Un fallo vergonzoso en consonancia con un presente de vacío de justicia

Una burla.

Una provocación

Una vergüenza más

El 19 de noviembre, un día antes que se cumplan 35 años de la Convención sobre los Derechos de los Niños y a días del 25 N, el Día Internacional de la Eliminación de la Violencia contra la Mujer el representante de un supuesto tribunal de «expertos juristas» leyó el fallo vía streaming  que absolvió a los jueces Juan Facundo Gómez Urso y Pablo Viñas. Ambos, junto a otro juez, Aldo Carnevale- que fue jubilado por María Eugenia Vidal sin tener siquiera la edad para hacerlo-  en noviembre del 2018 dejaron libres por el crimen de Lucía Pérez a Matías Gabriel Farías, Juan Pablo Offidani y Alejandro Alberto Maciel ( quien murió el año pasado)

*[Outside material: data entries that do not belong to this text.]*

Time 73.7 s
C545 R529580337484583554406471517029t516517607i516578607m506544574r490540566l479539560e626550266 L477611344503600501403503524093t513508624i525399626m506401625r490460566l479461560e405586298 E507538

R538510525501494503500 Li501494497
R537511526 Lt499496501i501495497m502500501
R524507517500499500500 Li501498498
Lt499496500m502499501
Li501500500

Estos jueces, en esta primera sentencia- que luego, gracias a la lucha de la familia de Lucía fue declarada nula- discriminaron a Lucía, ofendieron a la familia, les hicieron vivir un calvario, no le dieron la tutela y protección del estado a la víctima y ejercitaron punto por punto todo lo que no debe hacerse con una víctima mujer y niña. Se centraron en su vida, en sus costumbres, en su modo de vestir, de caminar, de actuar para determinar que en realidad había muerto sí, pero por una sobredosis y porque que había tenido “relaciones sexuales consensuadas” con dos varones, mayores de edad, que además de ser sus dealers  lavaron, junto a un tercero el cuerpo y lo plantaron en un lugar lejos de los hechos.

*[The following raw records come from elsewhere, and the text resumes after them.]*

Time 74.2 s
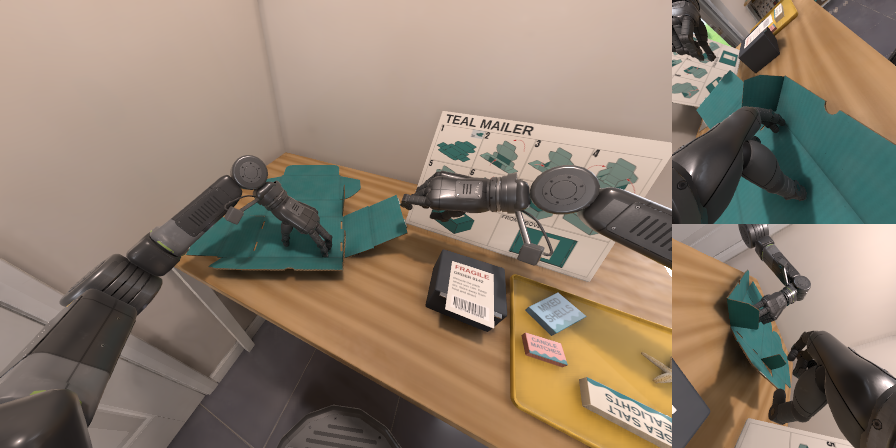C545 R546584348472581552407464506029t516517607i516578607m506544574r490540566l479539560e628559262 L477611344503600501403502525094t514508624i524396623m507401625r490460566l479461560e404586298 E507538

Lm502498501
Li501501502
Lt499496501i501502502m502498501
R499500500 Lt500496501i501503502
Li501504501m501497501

Todo esto hicieron estos jueces pero para la JUSTICIA de Argentina-y sobre todo,  en estos tiempos que corren donde el propio presidente  Javier Milei niega no solo las diferencias de género, sino también desfinancia todas las acciones que se realizaban  en territorios para  prevenir, erradicar y sancionar la  violencia por motivos de género,- estos jueces actuaron amparados  por la ley. No sólo no van a ser removidos de sus cargos, sino que van a volver  a los Tribunales de Mar del Plata y seguramente juzguen algún otro  femicidio defendiendo a los asesinos como hicieron en el caso de Lucía. De perspectiva de género… ni hablar…De Ley Micaela, tampoco, es un gasto, no hay plata grita Milei a viva voz.

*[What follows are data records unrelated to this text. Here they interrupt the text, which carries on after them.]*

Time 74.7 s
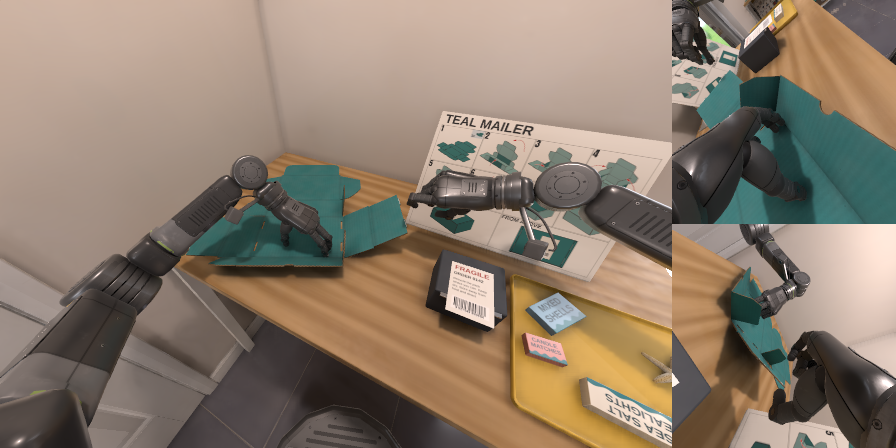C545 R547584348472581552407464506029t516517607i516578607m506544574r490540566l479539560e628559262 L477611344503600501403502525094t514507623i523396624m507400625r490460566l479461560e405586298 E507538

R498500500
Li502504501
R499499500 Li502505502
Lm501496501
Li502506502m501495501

La connivencia de los “expertos juristas” es vomitiva, la falta de empatía a la niña de 16 años que fue asesinada, hecho que fue comprobado en el segundo juicio no significa nada para ellos. Sí, para ellos, para los legisladores y los representantes de la justicia es importante cuidar a los suyos, proteger a los colegas, que no pierdan ningún privilegio.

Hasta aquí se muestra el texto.